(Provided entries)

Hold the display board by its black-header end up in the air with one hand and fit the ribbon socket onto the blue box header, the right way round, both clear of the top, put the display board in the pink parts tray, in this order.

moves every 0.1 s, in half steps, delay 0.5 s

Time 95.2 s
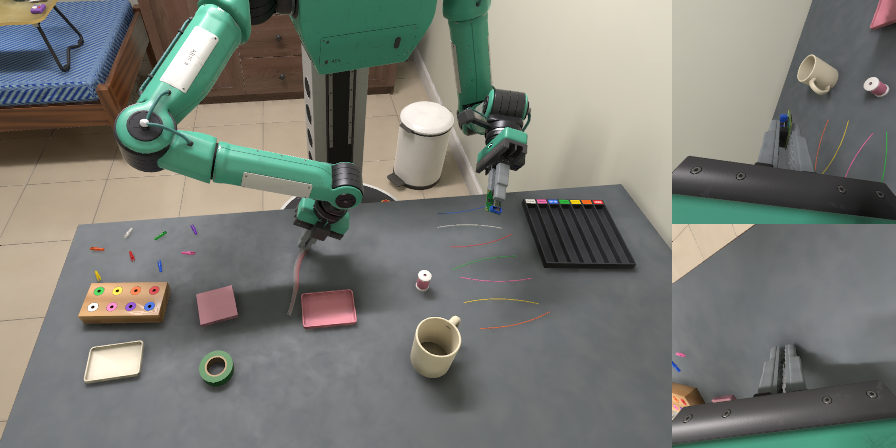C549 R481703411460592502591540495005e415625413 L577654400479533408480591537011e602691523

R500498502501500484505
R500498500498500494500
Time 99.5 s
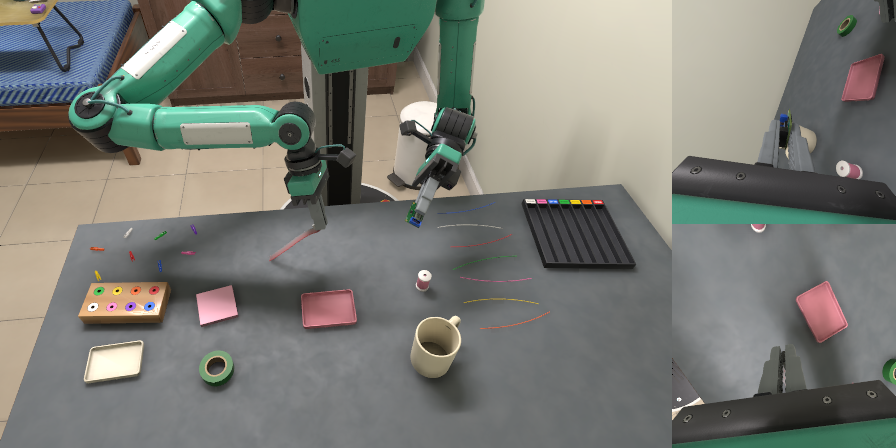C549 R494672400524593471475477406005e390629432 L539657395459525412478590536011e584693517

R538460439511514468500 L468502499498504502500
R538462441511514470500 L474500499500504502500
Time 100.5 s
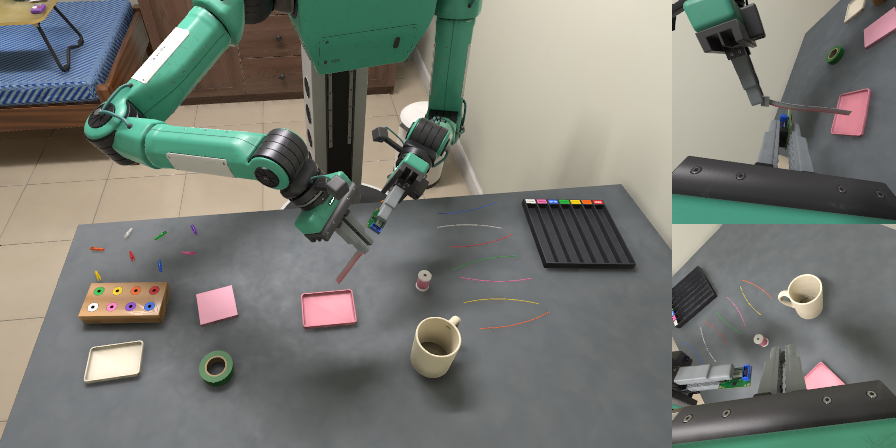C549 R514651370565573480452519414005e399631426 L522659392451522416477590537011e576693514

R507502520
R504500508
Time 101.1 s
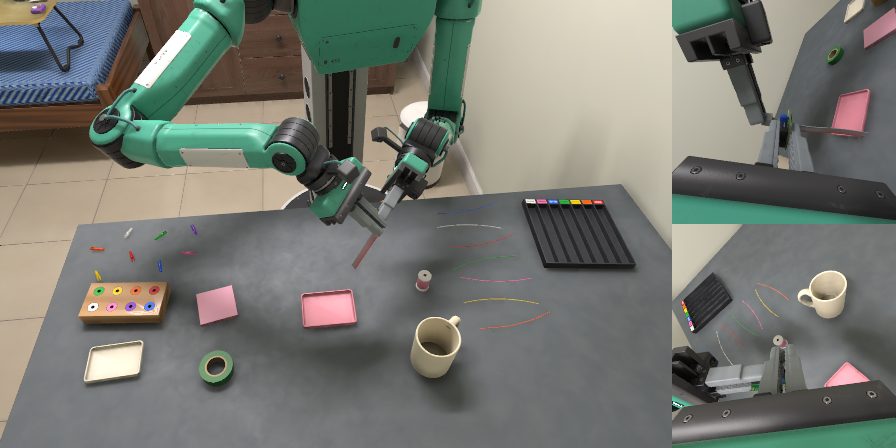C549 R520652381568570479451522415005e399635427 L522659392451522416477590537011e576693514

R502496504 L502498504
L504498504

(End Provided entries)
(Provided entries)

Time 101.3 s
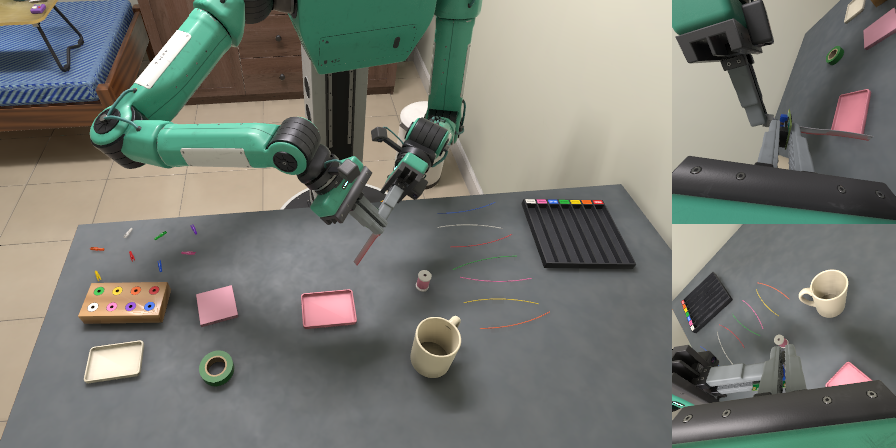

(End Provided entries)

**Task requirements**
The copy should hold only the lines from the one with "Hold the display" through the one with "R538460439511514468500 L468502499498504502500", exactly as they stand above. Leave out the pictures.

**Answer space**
Hold the display board by its black-header end up in the air with one hand and fit the ribbon socket onto the blue box header, the right way round, both clear of the top, put the display board in the pink parts tray, in this order.

moves every 0.1 s, in half steps, delay 0.5 s

Time 95.2 s
C549 R481703411460592502591540495005e415625413 L577654400479533408480591537011e602691523

R500498502501500484505
R500498500498500494500
Time 99.5 s
C549 R494672400524593471475477406005e390629432 L539657395459525412478590536011e584693517

R538460439511514468500 L468502499498504502500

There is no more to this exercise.